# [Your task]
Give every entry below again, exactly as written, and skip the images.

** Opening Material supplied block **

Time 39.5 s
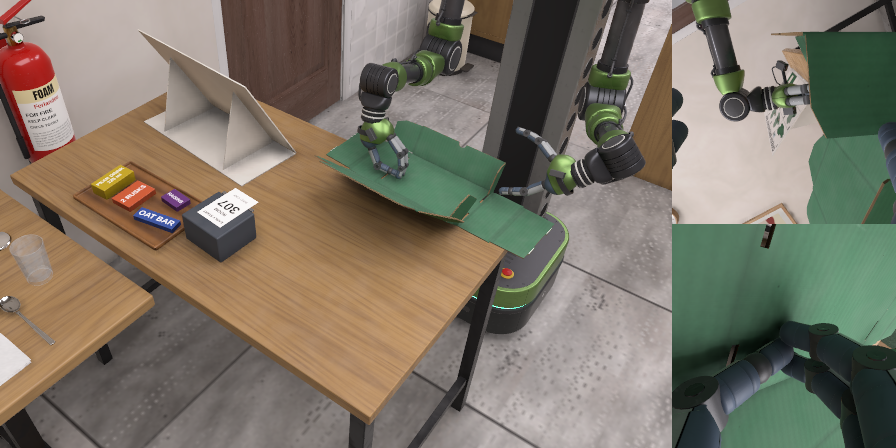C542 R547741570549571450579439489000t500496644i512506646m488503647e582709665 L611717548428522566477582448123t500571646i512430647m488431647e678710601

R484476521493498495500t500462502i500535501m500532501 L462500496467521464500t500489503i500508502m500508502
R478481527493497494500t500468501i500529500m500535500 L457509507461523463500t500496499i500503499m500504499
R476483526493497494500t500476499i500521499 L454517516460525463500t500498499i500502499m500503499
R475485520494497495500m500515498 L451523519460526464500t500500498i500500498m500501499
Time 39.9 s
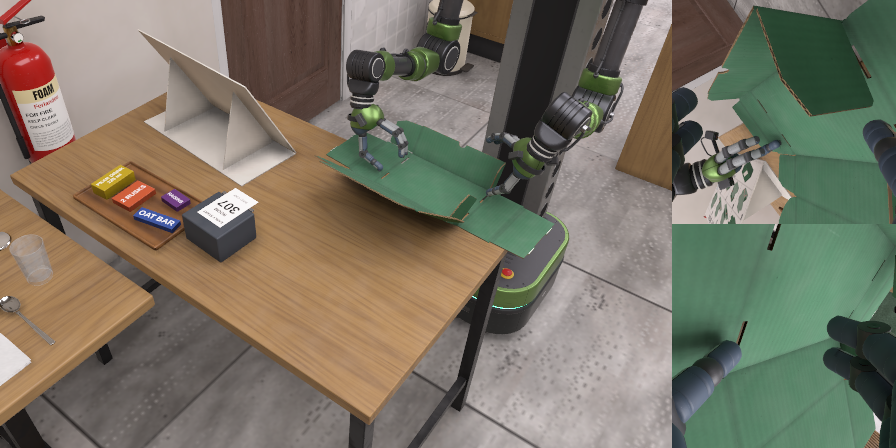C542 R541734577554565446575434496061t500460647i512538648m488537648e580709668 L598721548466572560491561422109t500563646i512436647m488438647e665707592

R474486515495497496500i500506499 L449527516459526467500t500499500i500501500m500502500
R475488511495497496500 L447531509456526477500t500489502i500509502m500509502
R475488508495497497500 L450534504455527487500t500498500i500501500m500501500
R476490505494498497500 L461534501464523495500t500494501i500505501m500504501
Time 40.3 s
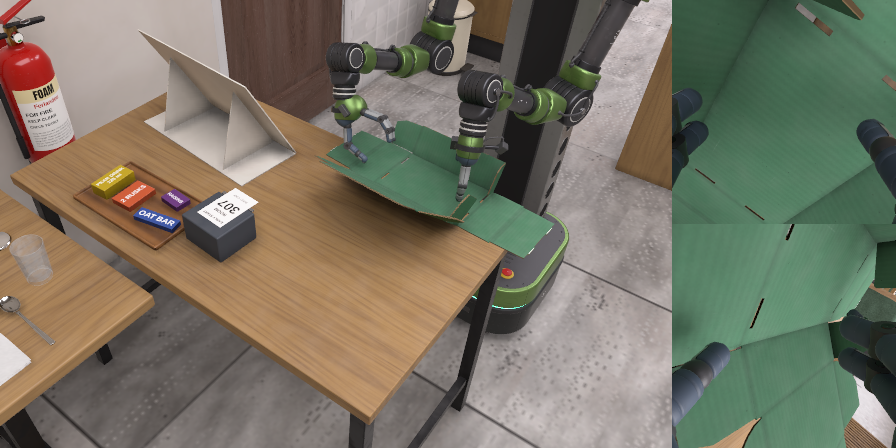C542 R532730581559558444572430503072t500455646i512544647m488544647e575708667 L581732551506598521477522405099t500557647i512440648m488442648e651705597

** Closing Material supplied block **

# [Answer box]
Time 39.5 s
C542 R547741570549571450579439489000t500496644i512506646m488503647e582709665 L611717548428522566477582448123t500571646i512430647m488431647e678710601

R484476521493498495500t500462502i500535501m500532501 L462500496467521464500t500489503i500508502m500508502
R478481527493497494500t500468501i500529500m500535500 L457509507461523463500t500496499i500503499m500504499
R476483526493497494500t500476499i500521499 L454517516460525463500t500498499i500502499m500503499
R475485520494497495500m500515498 L451523519460526464500t500500498i500500498m500501499
Time 39.9 s
C542 R541734577554565446575434496061t500460647i512538648m488537648e580709668 L598721548466572560491561422109t500563646i512436647m488438647e665707592

R474486515495497496500i500506499 L449527516459526467500t500499500i500501500m500502500
R475488511495497496500 L447531509456526477500t500489502i500509502m500509502
R475488508495497497500 L450534504455527487500t500498500i500501500m500501500
R476490505494498497500 L461534501464523495500t500494501i500505501m500504501
Time 40.3 s
C542 R532730581559558444572430503072t500455646i512544647m488544647e575708667 L581732551506598521477522405099t500557647i512440648m488442648e651705597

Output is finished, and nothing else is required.